Add support for variables in outputs and default provider #6602

blakerouse · 2025-01-24T20:26:04Z

What does this PR do?

Adds support for context variables (ONLY) in outputs. Adds support for a default provide prefix to be defined for variables (default is env). This provides support for the original ${ES_PASSWORD} when used in outputs to still work as it will automatically map that to ${env.ES_PASSWORD} and it will get resolved for the context variables the same as it was being done by go-ucfg.

This includes an improvement to how variables are observed in the composable controller and how it is used by the coordinator. Now when a set of observable's are passed to the composable controller it will return the current set of variables after the debounce time, this ensures that before the variables are substituted that it is using the latest set of variables. Without this change running would always show an error at first with ${env.ES_PASSWORD} is an unknown variable and then less than a few milliseconds it would find it. This change removes that behavior and is able to find the variable on initial render.

Why is it important?

This allows the ability for all context provides to be able used in the outputs configuration. This is useful for using say the kubernetes_secrets provider in the policy for credentials or the new filesource provider to get a value from a file into the outputs. This is done in a way to not break compatibility with ${ES_PASSWORD} that could be used in outputs when it was rendered by go-ucfg, by the addition of a default provider setting (which defaults to env).

Checklist

I have read and understood the pull request guidelines of this project.
My code follows the style guidelines of this project
I have commented my code, particularly in hard-to-understand areas
~~[ ] I have made corresponding changes to the documentation~~
~~[ ] I have made corresponding change to the default configuration files~~
I have added tests that prove my fix is effective or that my feature works
I have added an entry in ./changelog/fragments using the changelog tool
~~[ ] I have added an integration test or an E2E test~~ (great coverage in unit tests)

Disruptive User Impact

None.

How to test this PR locally

Replace a field in the elastic-agent.yml with a variable like from the environment provider.

outputs:
  default:
    type: elasticsearch
    hosts: [127.0.0.1:9200]
    username: "${ES_USER}"
    password: "${ES_PASSWORD}"
    preset: balanced

Run with the variables.

ES_USER=elastic ES_PASSWORD=password ./elastic-agent run -e

Observe that the ES_USER and ES_PASSWORD are substituted.

Related issues

Relates Support context variables in the Elastic Agent policy output section #6376

mergify · 2025-01-24T20:26:41Z

This pull request does not have a backport label. Could you fix it @blakerouse? 🙏
To fixup this pull request, you need to add the backport labels for the needed
branches, such as:

backport-./d./d is the label to automatically backport to the 8./d branch. /d is the digit

mergify · 2025-01-24T20:26:41Z

backport-v8.x has been added to help with the transition to the new branch 8.x.
If you don't need it please use backport-skip label and remove the backport-8.x label.

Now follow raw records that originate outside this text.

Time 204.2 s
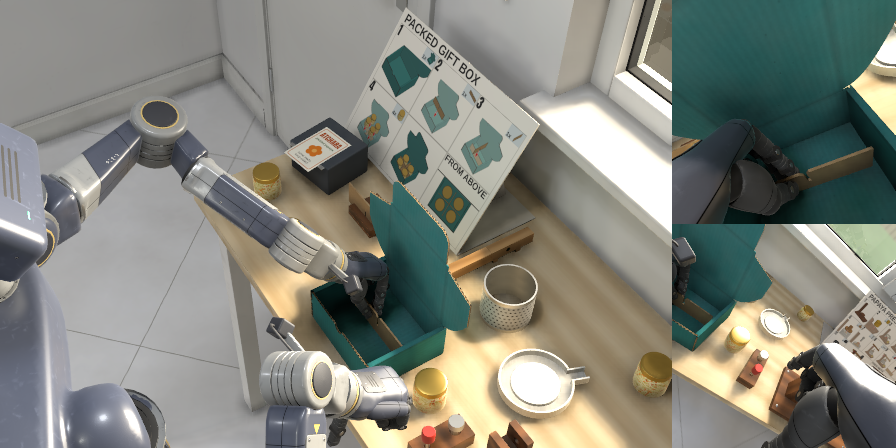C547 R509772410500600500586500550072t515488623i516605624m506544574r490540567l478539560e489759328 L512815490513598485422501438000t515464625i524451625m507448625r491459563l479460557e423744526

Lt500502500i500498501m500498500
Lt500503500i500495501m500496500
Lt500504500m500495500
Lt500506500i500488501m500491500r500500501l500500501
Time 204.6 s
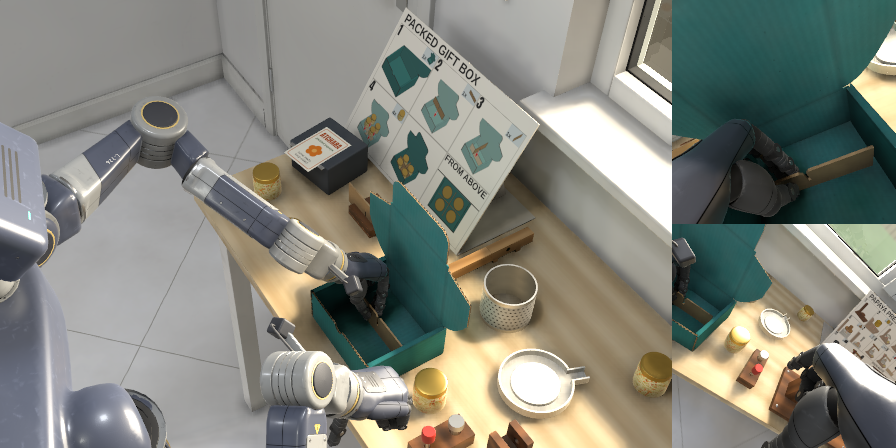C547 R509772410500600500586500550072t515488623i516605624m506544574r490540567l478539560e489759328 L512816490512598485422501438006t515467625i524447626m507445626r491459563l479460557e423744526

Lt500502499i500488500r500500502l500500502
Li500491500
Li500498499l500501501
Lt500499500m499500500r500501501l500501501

elasticmachine · 2025-01-25T14:50:47Z

Pinging @elastic/elastic-agent-control-plane (Team:Elastic-Agent-Control-Plane)

pchila

Didn't manage to get past halfway through the PR so this is not a full review but I already have a couple of comments that can be shared

internal/pkg/agent/transpiler/outputs.go

pchila · 2025-01-30T12:45:09Z

internal/pkg/agent/transpiler/outputs_test.go

+		"basic no provider var": {
+			input: NewKey("outputs", NewDict([]Node{
+				NewKey("default", NewDict([]Node{
+					NewKey("key", NewStrVal("${name}")),
+				})),
+			})),
+			expected: NewDict([]Node{
+				NewKey("default", NewDict([]Node{
+					NewKey("key", NewStrVal("value1")),
+				})),
+			}),
+			vars: mustMakeVarsWithDefault(map[string]interface{}{
+				"var1": map[string]interface{}{
+					"name": "value1",
+				},
+			}, "var1"),


If I understand the introduction of the default provider correctly, shouldn't this case test that ${var1} is resolved as ${default_provider.var1} if default_provider is passed to mustMakeVarsWithDefault which then contains the variable ?
I understand that technically it's not different since those are all map[string]any but it's closer to the actual usage for env vars (using var1 as default provider here is a bit confusing since that is already used as variable name elsewhere)

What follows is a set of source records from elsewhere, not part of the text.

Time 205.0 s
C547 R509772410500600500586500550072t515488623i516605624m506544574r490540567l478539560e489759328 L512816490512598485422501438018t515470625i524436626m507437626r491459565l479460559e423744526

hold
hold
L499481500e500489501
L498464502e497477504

I don't understand the confusion. It is testing that it is name is resolved to var1.name.

It's just that var1 looks to me as a variable name rather than a provider name. Here it is used as a default provider and I find name a bit misleading. It may be just my own bias though since it's all strings it doesn't matter for testing the functionality.

I agree that this is misleading name. provider1 would be better.

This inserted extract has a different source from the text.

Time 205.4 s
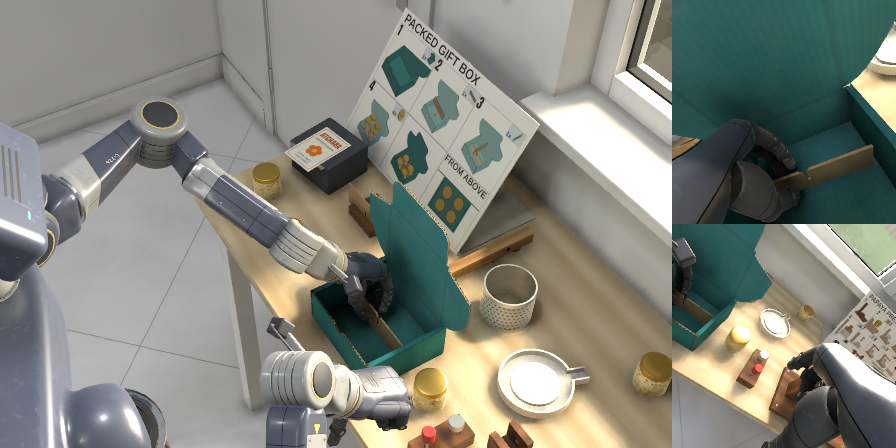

It is because most of these tests are testing different providers and each provider is named var1 and the other var2. Just keeping the same naming.

internal/pkg/agent/transpiler/vars.go

internal/pkg/agent/transpiler/vars_test.go

pchila · 2025-01-31T11:13:30Z

internal/pkg/agent/transpiler/vars_test.go

 			if test.Error {
 				assert.Error(t, err)
 			} else if test.NoMatch {
-				assert.Error(t, ErrNoMatch, err)
+				assert.ErrorIs(t, err, ErrNoMatch)
 			} else {
 				require.NoError(t, err)
 				assert.Equal(t, test.Result, res)


Nit: this whole block would probably be easier to read as an ErrorAssertionFunc member in the testcase struct, so input and error assertions can be kept together instead of signaling with a boolean

pchila · 2025-01-31T11:21:08Z

internal/pkg/agent/transpiler/vars.go

@@ -276,3 +294,15 @@ func varPrefixMatched(val string, key string) bool {
 	s := strings.SplitN(val, ".", 2)
 	return s[0] == key
 }
+
+func maybeAddDefaultProvider(val string, defaultProvider string) string {


From a general solution standpoint, I assumed that the defaultProvider would come into play when resolving variables rather than when adding values: I was expecting that the resolver would first try resolving an expression like ${somevar.somefield.somestuff} "as-is" and only in case of failure it would try to solve again by adding the default provider and resolving ${default_provider.somevar.somefield.somestuff}.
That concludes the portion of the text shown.